Future Media Fest: The Startup Technology Showcase

How can crowdsourcing and social media applications be used to provide more personalization over media content?

That was the focus of the Startup and Reception Technology Showcase, which featured several new companies exploring the odd middle-ground between collaboration, control and privacy. And while many of the companies featured in the showcase created products geared towards advertising and marketing, small modifications in software could also provide new opportunities for pedagogy and teaching. I’ll list a few of these new startup groups before giving a short reflection on the opportunities and dangers implied in their products and their use in teaching pedagogy.

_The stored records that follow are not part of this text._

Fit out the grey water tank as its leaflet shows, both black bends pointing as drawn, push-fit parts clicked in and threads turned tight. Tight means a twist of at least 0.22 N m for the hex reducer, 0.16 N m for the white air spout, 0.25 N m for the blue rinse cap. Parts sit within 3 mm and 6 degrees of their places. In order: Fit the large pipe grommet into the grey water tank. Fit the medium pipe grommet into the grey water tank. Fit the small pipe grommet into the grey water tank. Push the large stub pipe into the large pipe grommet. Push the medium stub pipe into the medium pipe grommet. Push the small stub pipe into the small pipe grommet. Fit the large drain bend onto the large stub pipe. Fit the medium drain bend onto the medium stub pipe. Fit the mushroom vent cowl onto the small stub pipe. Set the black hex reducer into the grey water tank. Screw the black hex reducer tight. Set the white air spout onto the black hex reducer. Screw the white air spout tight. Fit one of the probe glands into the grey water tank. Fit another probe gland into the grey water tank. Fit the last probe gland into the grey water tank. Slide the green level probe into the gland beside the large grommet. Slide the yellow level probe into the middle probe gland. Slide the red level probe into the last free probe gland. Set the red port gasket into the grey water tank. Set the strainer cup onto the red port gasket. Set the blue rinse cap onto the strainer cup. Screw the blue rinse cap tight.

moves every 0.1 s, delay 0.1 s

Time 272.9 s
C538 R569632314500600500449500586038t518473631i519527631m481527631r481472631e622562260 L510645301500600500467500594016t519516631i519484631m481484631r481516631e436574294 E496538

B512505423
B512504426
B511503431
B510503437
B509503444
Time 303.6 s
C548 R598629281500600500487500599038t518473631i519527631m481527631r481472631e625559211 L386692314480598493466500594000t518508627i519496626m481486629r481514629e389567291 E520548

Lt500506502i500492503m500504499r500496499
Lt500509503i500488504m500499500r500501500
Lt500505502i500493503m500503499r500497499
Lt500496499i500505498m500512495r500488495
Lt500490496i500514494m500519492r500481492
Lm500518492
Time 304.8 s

  1. Swyzzle: Swyzzle provides markup for embedded video. Swyzzle uses markup to embed links to information about products appearing in popular television, films, or youtube features. Their vision is to remove all kinds of commercials that interrupt filmed content. The Swyzzle company also offers tracking and analysis features that can chart when consumers decide to link to product information.
  2. Stronico: Stronico tracks connections between people. It takes information from different social media sites and creates a giant map listing who is connected to whom. You are not only able to see who you are connected to, or who your friends or friends of friends are connected to, you can also see how they are connected. If you, for example, meet an important person in a meeting — for example — and do not get connection information from that person, you can use Stronico to find this person. Stronico is, in this sense, a powerful form of online networking in which you can find important contacts almost instantaneously.
  3. Likeminds: Likeminds connects people with similar interests, and uses their reviews on amazon.com, Netflix, GoodReads, Flickster and other social media applications to suggest other books, music and films you may be interested in. They envision a marketing environment where advertising becomes increasingly more personalized.
  4. looxii: A social media analytics provider created by former students at Georgia Tech, looxii is committed to making analytics simple. looxii is primarily made for social media marketers, but it can also be used by academic sites that want detailed analyses of their traffic.
  5. 9th Period.com: 9th period uses existing social network sites to connect students with one another across the country. Students are able to crowdsource questions to students taking similar classes anywhere in the world. For example, if a student is taking an introduction to philosophy class and has a question about Plato’s definition of justice in The Republic, they can search out other students taking philosophy and ask them. 9th Period.com is designed for elementary, middle and high school education but can also be used by college students, graduate students and faculty.

Many of these technologies represent new attempts to personalize commercial products and provide consumers more choices when looking for something specific. However, they also represent unprecedented incursions into individual privacy. For example, Cardlytics, a program devoted to giving consumers coupons with discounts that are linked to their debit cards, uses information on purchases from your online bank account to determine what products you buy and how much you spend on them. Cardlytics are implemented by individual banks looking to recoup losses after the changes made by the recent Federal Financial Regulation Legislation. They provide consumers with targeted and personalized coupons. Consumers have to opt-out of the program if they do not want corporations to have access to their purchasing information.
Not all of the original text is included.